27. The apparatus of claim 26, wherein the communication of the location between the back-end server and the UE uses an application running on an existing internet protocol used by the femtocell.

28. The apparatus of claim 26, wherein the location of the femto cell comprises macro cell system parameters: in the area described by the Base Station (BS) set C, where the pilot exceeds the threshold E_Cthe/Io vector D and has an average pilot phase vector P within a tolerance Q.

29. A method for augmenting a User Equipment (UE) database, the method comprising:

when a UE receives a strongest signal from a femto cell, the UE storing RF measurements for neighboring macro cells, wherein the strongest signal corresponds to a closest location of the femto cell;

performing, by the UE, RF measurements with respect to a macro cell phase offset; and

downloading information about a change in a macro cell environment into a database of the UE.

30. The method of claim 29, further comprising: rewriting an entry into a database of the UE each time the UE samples a stronger signal from the femtocell.

31. The method of claim 29, wherein the RF measurements at the femto cell are used to trigger an error condition at the UE and are deleted from the UE's database if there is a large divergence in the measurements reported by the associated UE.

32. A system for augmenting a User Equipment (UE) database, the system comprising:

a User Equipment (UE);

a database of neighboring macro cells acquired by the UE when accessing a neighboring area and stored in the database of the UE;

wherein the UE stores RF measurements of neighboring macro cells when the UE receives a strongest signal from a femto cell, wherein the strongest signal corresponds to a closest location of the femto cell;

wherein the UE performs RF measurements with respect to a macro cell phase offset; and is

Downloading information about a change in a macro cell environment into a database of the UE.

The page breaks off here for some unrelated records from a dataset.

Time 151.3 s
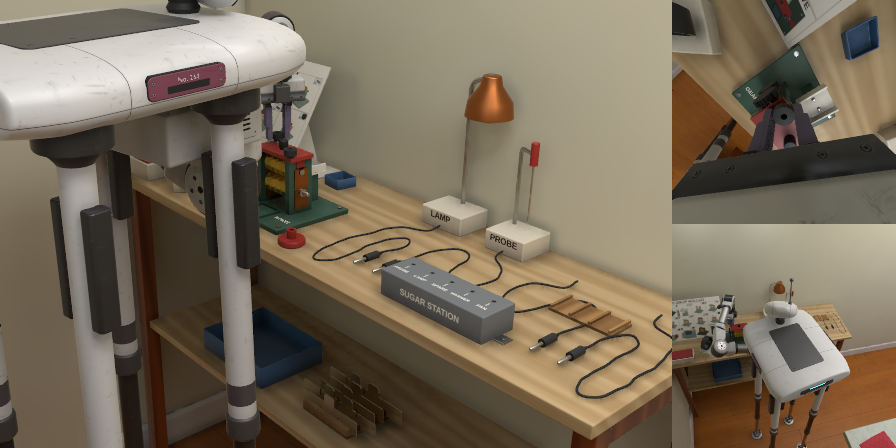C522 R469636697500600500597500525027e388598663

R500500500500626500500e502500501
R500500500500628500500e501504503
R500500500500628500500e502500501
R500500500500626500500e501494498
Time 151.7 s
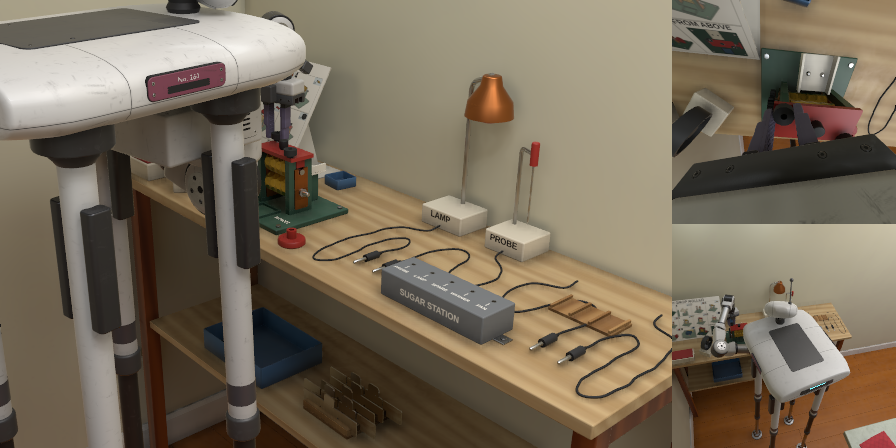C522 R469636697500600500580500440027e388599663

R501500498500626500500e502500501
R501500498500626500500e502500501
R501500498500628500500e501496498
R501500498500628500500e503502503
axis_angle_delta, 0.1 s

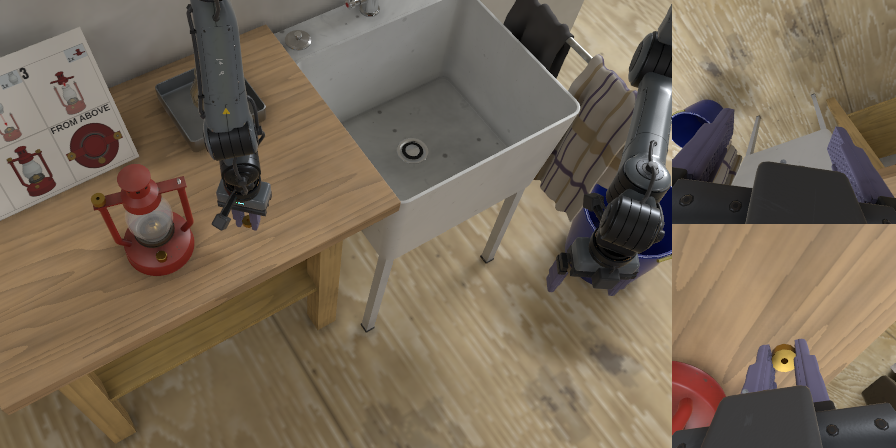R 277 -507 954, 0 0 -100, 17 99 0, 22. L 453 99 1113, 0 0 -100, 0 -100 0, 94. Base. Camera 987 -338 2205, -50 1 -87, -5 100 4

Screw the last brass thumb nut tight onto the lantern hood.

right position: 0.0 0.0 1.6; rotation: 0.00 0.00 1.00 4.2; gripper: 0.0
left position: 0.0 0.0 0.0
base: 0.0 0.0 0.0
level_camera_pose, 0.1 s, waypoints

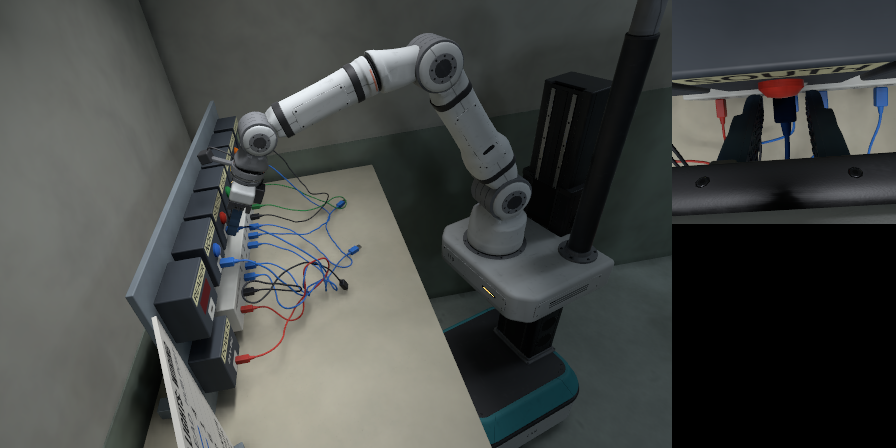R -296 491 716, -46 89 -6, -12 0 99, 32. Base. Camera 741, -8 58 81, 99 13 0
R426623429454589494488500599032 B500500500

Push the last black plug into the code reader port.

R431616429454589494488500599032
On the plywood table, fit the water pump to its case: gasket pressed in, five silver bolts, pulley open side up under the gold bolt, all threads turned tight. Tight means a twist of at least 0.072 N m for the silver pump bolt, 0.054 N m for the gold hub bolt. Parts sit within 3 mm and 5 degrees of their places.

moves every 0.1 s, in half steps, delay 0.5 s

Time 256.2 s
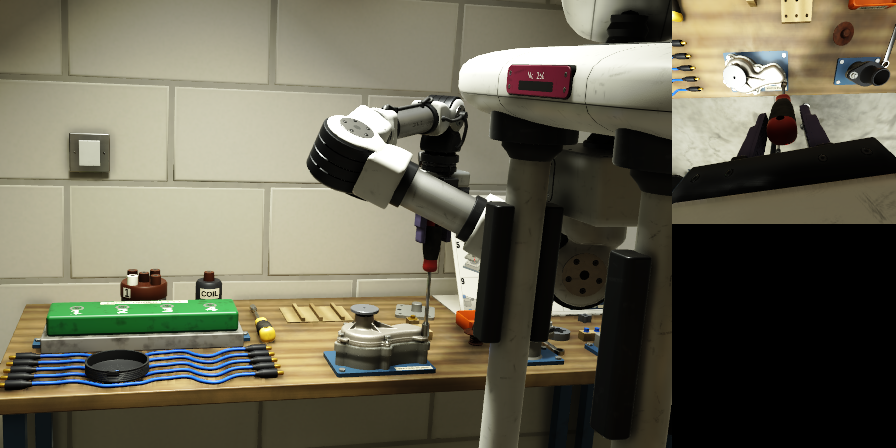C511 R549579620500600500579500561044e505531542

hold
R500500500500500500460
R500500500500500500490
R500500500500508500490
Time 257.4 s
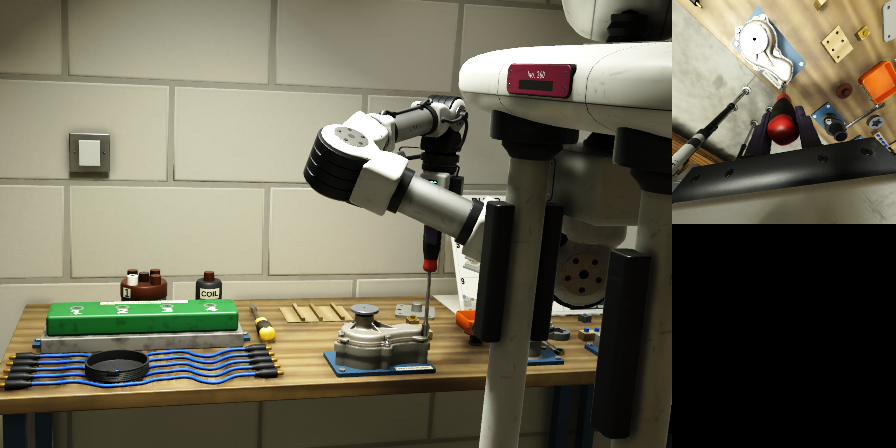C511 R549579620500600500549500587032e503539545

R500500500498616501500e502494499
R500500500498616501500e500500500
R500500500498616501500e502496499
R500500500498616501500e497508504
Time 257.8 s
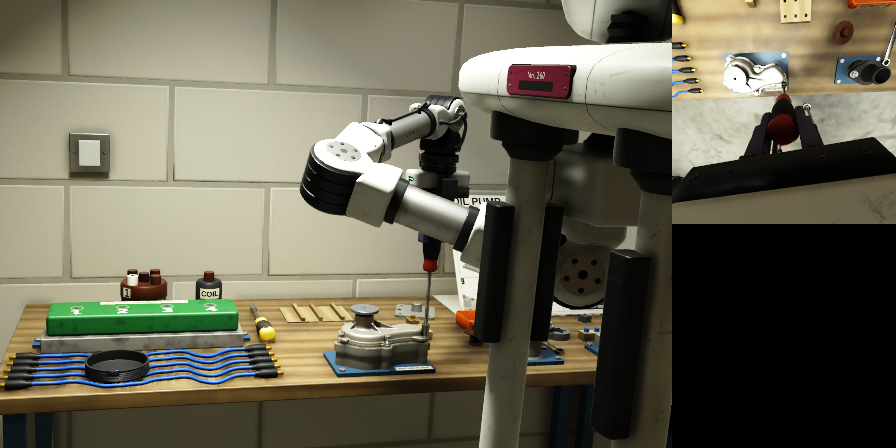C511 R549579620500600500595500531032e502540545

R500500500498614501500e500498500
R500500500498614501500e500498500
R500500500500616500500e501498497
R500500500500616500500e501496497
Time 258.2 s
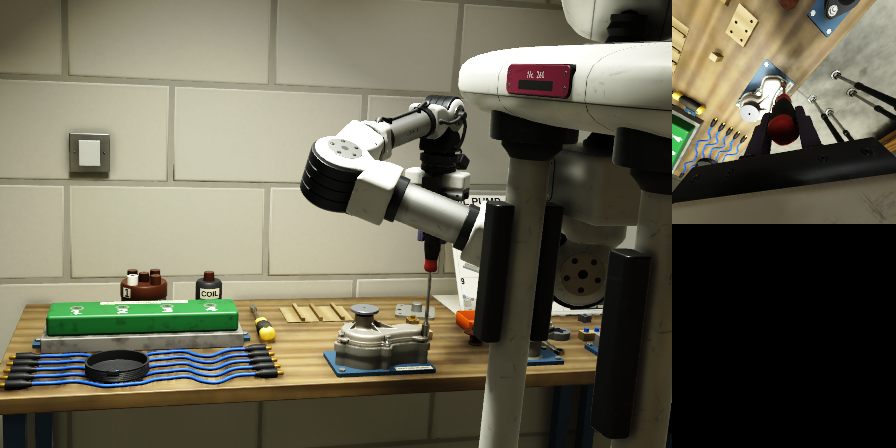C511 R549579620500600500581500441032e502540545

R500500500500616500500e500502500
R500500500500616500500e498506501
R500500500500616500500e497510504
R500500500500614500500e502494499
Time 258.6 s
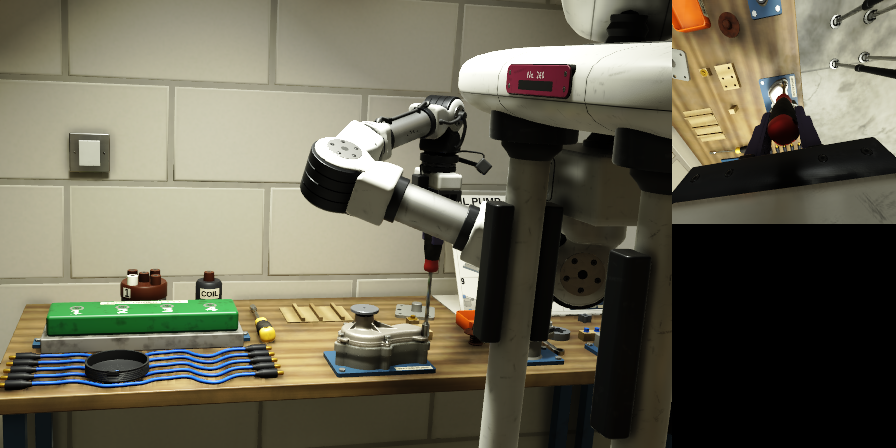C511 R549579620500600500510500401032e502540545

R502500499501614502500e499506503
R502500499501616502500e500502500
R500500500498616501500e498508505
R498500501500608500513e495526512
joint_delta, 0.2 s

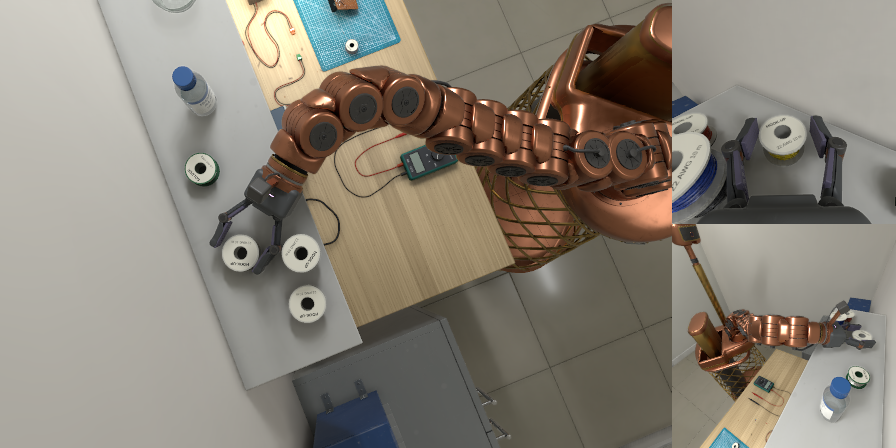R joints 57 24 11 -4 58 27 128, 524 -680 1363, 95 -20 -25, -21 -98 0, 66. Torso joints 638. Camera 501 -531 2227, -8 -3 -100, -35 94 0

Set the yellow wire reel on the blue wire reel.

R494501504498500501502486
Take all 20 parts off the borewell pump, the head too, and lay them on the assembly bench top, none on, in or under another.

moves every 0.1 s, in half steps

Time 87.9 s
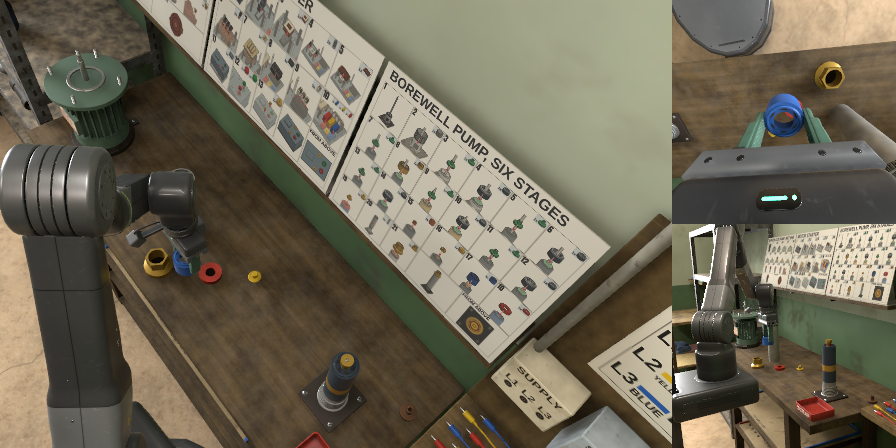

33. The system of claim 32, wherein an entry is rewritten into the UE's database each time the UE samples a stronger signal from the femto cell.

34. The system of claim 32, wherein the RF measurements at the femto cell are used to trigger an error condition at the UE and are deleted from the UE's database if there is a large divergence in the measurements reported by the associated UE.

35. A computer program product, comprising:

a computer-readable medium, comprising:

code for causing at least one computer to store, by a UE, RF measurements for neighboring macro cells when the UE receives a strongest signal from a femto cell, wherein the strongest signal corresponds to a closest location of the femto cell;

code for causing at least one computer to perform, by the UE, RF measurements with respect to a macrocell phase offset; and

code for causing at least one computer to download information about a change in a macro cell environment into a database of the UE.

36. An apparatus for augmenting a User Equipment (UE) database, comprising:

means for storing, by a UE, RF measurements for neighboring macro cells when the UE receives a strongest signal from a femto cell, wherein the strongest signal corresponds to a closest location of the femto cell;

means for performing, by the UE, RF measurements with respect to a macro cell phase offset; and

means for downloading information about a change in a macro cell environment into a database of the UE.

37. The apparatus of claim 36, further comprising means for rewriting an entry into a database of the UE each time the UE samples a stronger signal from the femtocell.

38. The apparatus of claim 36, wherein the RF measurements at the femto cell are used to trigger an error condition at the UE and are deleted from the UE's database if there is a large divergence in the measurements reported by the associated UE.